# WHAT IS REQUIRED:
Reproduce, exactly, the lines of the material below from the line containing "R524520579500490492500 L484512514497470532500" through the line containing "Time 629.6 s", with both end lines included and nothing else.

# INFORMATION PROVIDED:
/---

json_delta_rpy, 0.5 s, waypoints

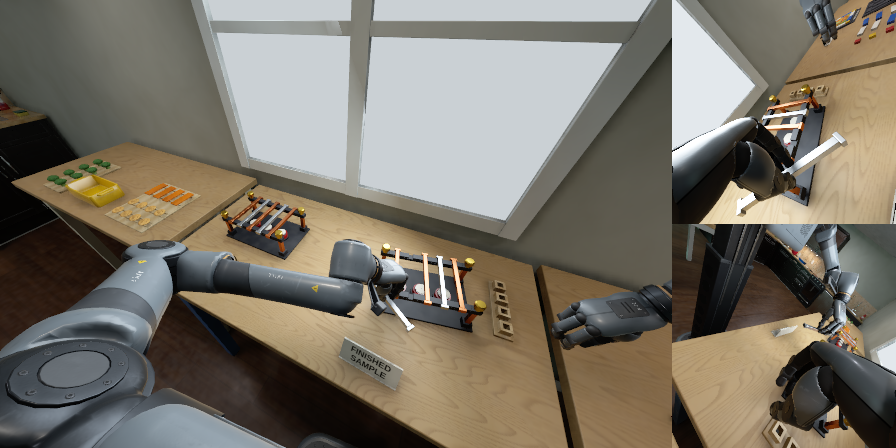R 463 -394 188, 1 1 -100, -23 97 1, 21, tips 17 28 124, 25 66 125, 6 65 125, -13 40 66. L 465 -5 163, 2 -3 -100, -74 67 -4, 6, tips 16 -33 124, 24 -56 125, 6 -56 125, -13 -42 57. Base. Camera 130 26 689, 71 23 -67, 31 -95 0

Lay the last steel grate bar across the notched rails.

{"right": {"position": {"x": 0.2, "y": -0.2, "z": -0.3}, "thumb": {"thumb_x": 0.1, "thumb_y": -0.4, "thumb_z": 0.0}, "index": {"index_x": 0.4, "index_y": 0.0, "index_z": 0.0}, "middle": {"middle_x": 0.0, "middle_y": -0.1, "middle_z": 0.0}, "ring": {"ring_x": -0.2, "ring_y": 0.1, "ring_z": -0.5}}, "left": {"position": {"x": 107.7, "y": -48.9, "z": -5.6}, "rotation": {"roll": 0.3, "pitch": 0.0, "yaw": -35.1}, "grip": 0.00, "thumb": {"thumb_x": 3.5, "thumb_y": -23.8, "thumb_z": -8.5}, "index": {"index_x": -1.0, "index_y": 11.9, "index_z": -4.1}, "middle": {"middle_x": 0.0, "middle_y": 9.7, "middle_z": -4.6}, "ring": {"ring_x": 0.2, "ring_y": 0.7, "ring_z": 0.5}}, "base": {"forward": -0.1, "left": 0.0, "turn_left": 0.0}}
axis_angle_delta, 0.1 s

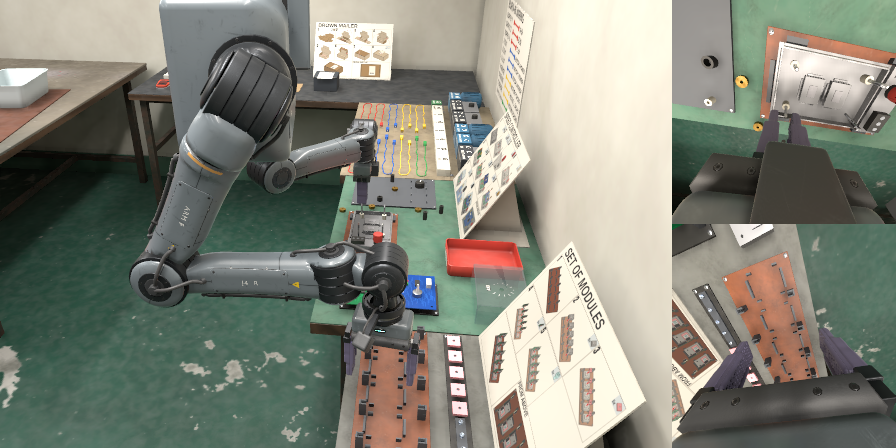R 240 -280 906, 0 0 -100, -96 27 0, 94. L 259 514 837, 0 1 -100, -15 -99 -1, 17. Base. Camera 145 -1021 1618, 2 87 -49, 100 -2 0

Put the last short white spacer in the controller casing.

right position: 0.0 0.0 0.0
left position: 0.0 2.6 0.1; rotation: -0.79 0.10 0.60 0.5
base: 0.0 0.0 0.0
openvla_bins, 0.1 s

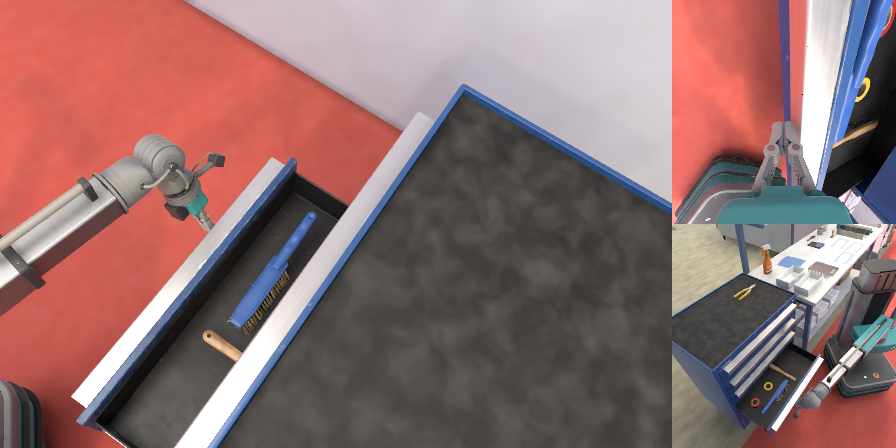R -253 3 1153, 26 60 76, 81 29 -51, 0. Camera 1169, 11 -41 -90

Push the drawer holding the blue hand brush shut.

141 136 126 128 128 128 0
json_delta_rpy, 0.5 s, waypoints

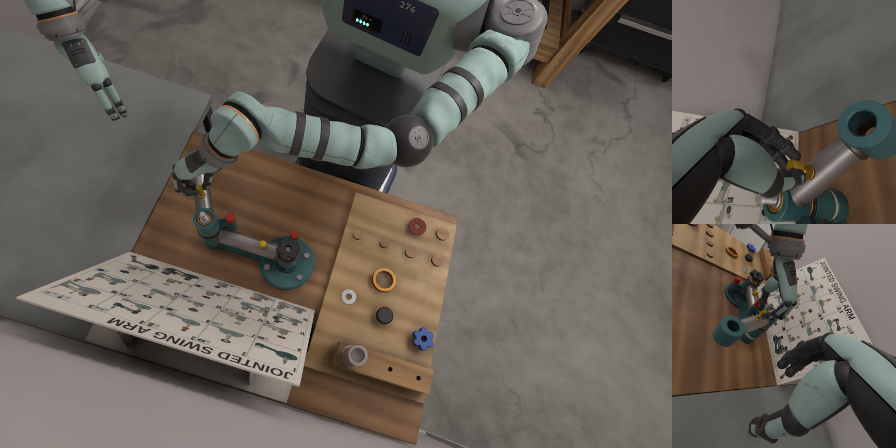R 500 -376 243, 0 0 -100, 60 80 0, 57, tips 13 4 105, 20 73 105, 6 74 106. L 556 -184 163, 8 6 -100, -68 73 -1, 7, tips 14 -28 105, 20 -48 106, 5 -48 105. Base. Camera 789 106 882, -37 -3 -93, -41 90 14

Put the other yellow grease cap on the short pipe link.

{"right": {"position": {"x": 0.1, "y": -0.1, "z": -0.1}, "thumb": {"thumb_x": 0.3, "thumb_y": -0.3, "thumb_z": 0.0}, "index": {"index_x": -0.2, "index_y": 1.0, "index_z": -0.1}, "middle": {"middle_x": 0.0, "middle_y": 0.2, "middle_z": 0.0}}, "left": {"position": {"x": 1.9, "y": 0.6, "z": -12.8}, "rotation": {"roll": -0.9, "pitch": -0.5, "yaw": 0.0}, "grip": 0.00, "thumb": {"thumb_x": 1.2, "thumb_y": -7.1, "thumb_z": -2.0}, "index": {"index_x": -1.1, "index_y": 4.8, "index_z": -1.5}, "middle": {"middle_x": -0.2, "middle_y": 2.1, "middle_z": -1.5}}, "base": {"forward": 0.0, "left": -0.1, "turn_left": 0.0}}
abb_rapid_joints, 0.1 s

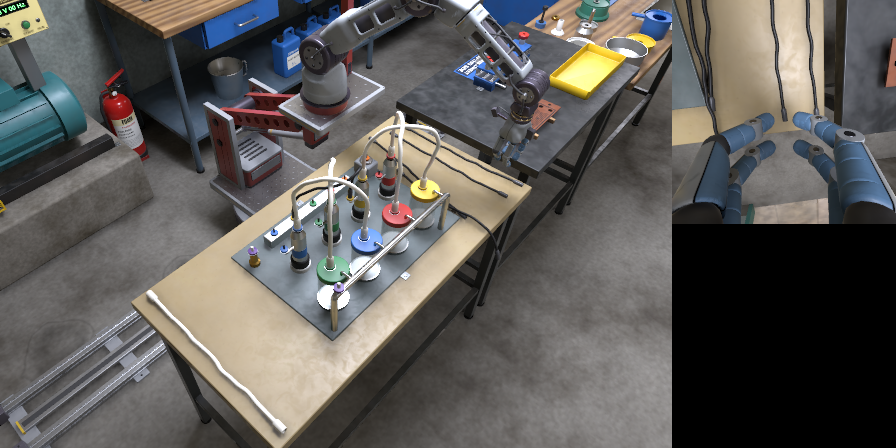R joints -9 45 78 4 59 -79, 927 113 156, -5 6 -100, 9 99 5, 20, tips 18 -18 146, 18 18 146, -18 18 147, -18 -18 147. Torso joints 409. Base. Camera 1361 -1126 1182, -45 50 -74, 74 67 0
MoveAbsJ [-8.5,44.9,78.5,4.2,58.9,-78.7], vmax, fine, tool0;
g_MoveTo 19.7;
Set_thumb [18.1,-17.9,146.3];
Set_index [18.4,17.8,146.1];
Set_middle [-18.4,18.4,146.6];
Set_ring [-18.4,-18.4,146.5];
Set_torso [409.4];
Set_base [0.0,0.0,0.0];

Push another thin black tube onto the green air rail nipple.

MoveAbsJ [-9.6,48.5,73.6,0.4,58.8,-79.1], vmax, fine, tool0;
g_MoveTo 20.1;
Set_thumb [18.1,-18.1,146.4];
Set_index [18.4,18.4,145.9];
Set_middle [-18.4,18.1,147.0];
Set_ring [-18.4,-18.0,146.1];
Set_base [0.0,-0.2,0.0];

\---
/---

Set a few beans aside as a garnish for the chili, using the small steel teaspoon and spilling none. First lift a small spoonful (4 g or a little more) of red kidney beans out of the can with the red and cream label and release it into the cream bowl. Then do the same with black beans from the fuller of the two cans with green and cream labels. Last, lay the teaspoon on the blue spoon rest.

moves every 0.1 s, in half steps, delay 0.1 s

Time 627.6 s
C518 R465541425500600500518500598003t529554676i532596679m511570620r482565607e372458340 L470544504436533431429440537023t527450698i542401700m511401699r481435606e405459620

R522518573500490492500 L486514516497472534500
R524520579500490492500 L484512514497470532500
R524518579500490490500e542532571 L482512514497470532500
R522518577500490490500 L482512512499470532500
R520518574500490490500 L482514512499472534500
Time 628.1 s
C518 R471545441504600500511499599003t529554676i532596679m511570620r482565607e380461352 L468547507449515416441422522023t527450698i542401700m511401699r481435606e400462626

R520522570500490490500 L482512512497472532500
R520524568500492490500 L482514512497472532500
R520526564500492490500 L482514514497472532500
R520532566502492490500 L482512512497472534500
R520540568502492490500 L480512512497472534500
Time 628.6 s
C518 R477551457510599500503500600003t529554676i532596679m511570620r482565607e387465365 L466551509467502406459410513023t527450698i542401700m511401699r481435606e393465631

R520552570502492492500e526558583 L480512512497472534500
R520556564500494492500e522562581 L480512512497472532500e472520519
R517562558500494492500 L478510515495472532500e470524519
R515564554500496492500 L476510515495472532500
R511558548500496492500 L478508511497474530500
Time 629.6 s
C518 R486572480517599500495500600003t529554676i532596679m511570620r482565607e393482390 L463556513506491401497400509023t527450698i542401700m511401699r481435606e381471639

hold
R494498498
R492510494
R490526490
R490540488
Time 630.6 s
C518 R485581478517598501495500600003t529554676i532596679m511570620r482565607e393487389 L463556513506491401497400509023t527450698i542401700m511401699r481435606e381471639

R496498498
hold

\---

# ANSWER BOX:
R524520579500490492500 L484512514497470532500
R524518579500490490500e542532571 L482512514497470532500
R522518577500490490500 L482512512499470532500
R520518574500490490500 L482514512499472534500
Time 628.1 s
C518 R471545441504600500511499599003t529554676i532596679m511570620r482565607e380461352 L468547507449515416441422522023t527450698i542401700m511401699r481435606e400462626

R520522570500490490500 L482512512497472532500
R520524568500492490500 L482514512497472532500
R520526564500492490500 L482514514497472532500
R520532566502492490500 L482512512497472534500
R520540568502492490500 L480512512497472534500
Time 628.6 s
C518 R477551457510599500503500600003t529554676i532596679m511570620r482565607e387465365 L466551509467502406459410513023t527450698i542401700m511401699r481435606e393465631

R520552570502492492500e526558583 L480512512497472534500
R520556564500494492500e522562581 L480512512497472532500e472520519
R517562558500494492500 L478510515495472532500e470524519
R515564554500496492500 L476510515495472532500
R511558548500496492500 L478508511497474530500
Time 629.6 s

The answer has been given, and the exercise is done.